- Developer: Gameloft Brisbane
- Publisher: Gameloft
- Series: The Oregon Trail
- Platforms: Apple Arcade Microsoft Windows Nintendo Switch Nintendo Switch 2 PlayStation 4 PlayStation 5 Xbox Series X|S
- Release: 2021
- Genres: Strategy, Adventure, Simulation
- Mode: Single-player

= The Oregon Trail (2021 video game) =

The Oregon Trail is a video game developed by Gameloft Brisbane and published by Gameloft released in 2021. It is a complete remake of The Oregon Trail from 1985.

The game was initially released on Apple Arcade, then later on Nintendo Switch, PC, PlayStation and Xbox. It was released as a physical edition on the Nintendo Switch and PlayStation 5 in 2024.

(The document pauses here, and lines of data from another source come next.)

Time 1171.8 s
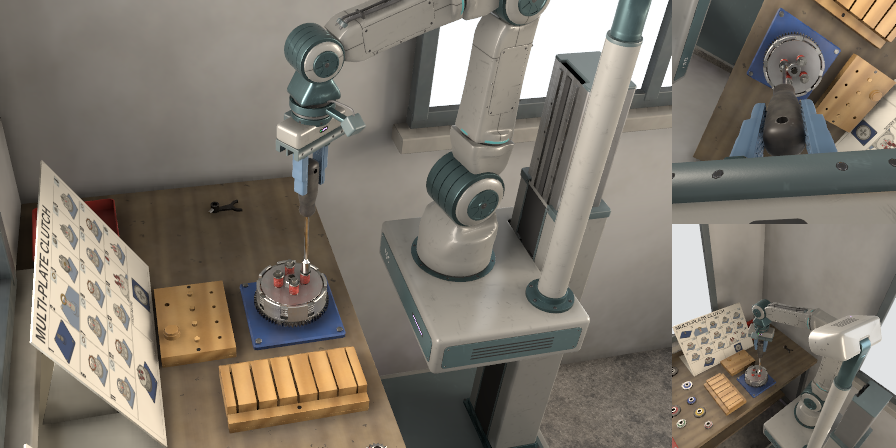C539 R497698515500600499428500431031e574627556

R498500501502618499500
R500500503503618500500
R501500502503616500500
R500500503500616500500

Unlike most current Gameloft games, the game does not have micro-transactions and does not require a mandatory internet connection.

== Description ==
The player leads a group of pioneers on a journey across the American West, managing resources (food, equipment, health, morale, and hygiene) and making decisions in response to random events and the challenges of the terrain. This modernized version differs from previous entries by featuring a more developed narrative, with dialogue, longer scenarios, side quests, and a larger cast of playable characters. The gameplay includes survival and management activities such as hunting, fishing, and foraging, inventory management, and wagon maintenance, as well as mini-games. Several routes are available, some inspired by historical events, increasing the variety of playthroughs. The art direction combines pixel-art characters with 3D environments and modern visual effects, while the soundtrack blends country elements with retro sounds. The game also offers optional online events that require an internet connection, unlike the rest of the game.

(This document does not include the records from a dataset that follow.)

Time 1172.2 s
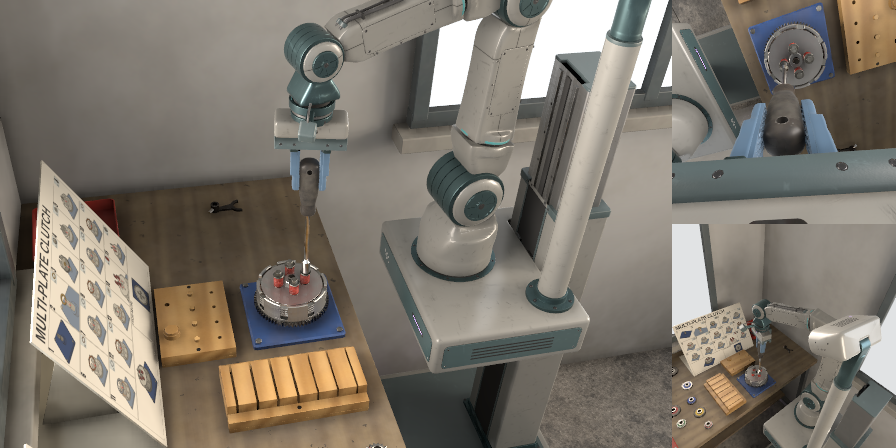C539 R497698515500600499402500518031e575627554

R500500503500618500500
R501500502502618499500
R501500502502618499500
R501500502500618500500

== Reception and awards ==
The game received generally positive feedback. Critics noted that the remake places greater emphasis on Native American narratives and that player choices had a stronger impact on the course of the adventure, although some reviewers pointed out repetitivity over time.

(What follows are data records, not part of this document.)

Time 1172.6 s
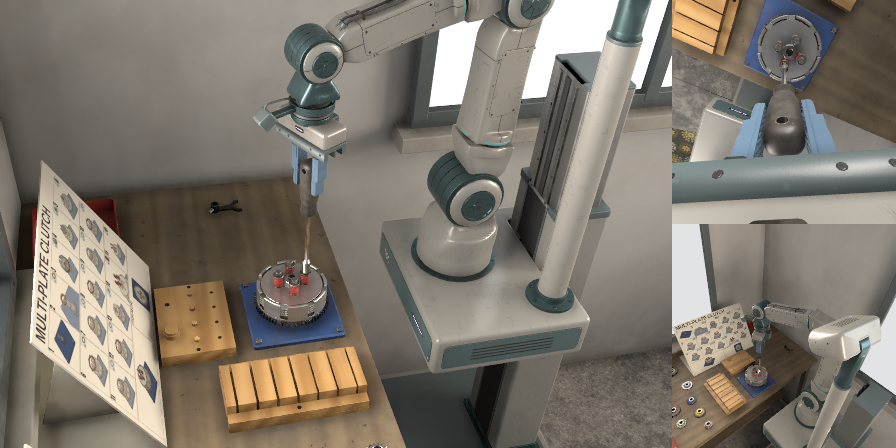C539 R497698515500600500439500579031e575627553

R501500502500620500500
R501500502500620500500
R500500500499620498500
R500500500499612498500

It was the most downloaded game on Apple Arcade in 2021.

The game received several awards, including Best Narrative at the Pocket Gamer Mobile Games Awards 2021, Excellence in Mobile Games and Excellence in Ongoing Games at the Australian Game Developer Awards and best storytelling, best Original Game Soundtrack (composed by Pascal Dion and Nicolas Dube) and best Game Audio & Radio at the NYX Game Awards.